I'm open to any suggestion. I've wondered if a document/hash table nosql data store (MongoDB, et al) might be of use? ( http://www.mongodb.org/display/DOCS/Full+Text+Search+in+Mongo ). Any experience with these is appreciated.
Again, just making sure we aren't missing something with our in-house customized version. If there is something "off the shelf" I would be interested in it. Or if you've built something from some components, what components (search engines, data stores, etc) did you use and why?
You can also make your point for FTS. Just make sure it meets the requirements above before you say "just use Full Text Search because that's the only tool we have."
I ended up coding my own.
The results are fantastic. Users like it, it works well with our existing technologies.
It really wasn't that hard.

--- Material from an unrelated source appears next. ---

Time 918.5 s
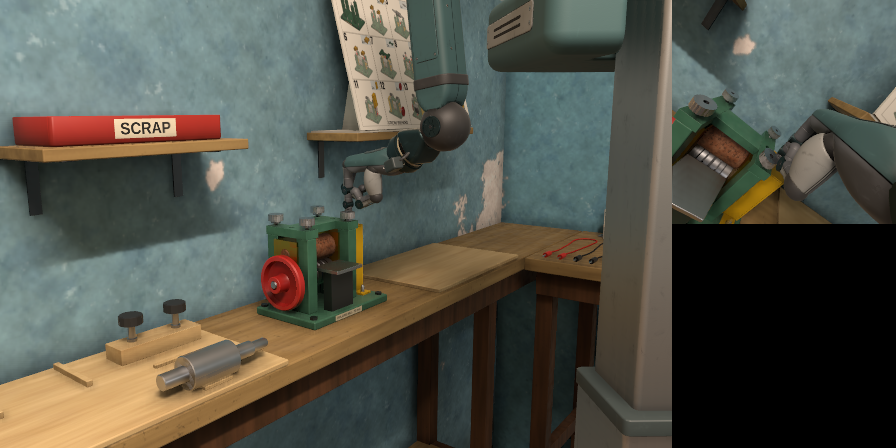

Just took some time.
Features:
Faceted search (amazon, walmart, etc)
Partial word search (the real stuff not full text)
Search databases (oracle, sql server, etc) and non database sources
Integrates well with our existing environment
Maintains relations, so I can have a n to n search and display
--> this means I can display child records of a master record in search results
--> also I can search any child field and return the master record
It's really amazing what you can do with dictionaries and a lot of memory.
I recommend looking into Solr, I believe it will meet you needs:
http://lucene.apache.org/solr/
For an off-she-shelf solution: Have you checked out the Google Search Appliance?
Quote from the Google Mini/GSA site:
... If direct database indexing is a requirement for you, we encourage you to consider the Google Search Appliance, which has direct database connectivity.
And of course it indexes everything else in the Googly manner you'd expect it to.
Apache Solr is a good way to start your project with and it is open source . You can also try Elastic Search and there are a lot of off shelf products which offer good customization abilities and search features such as Coveo, SharePoint Fast, Google ...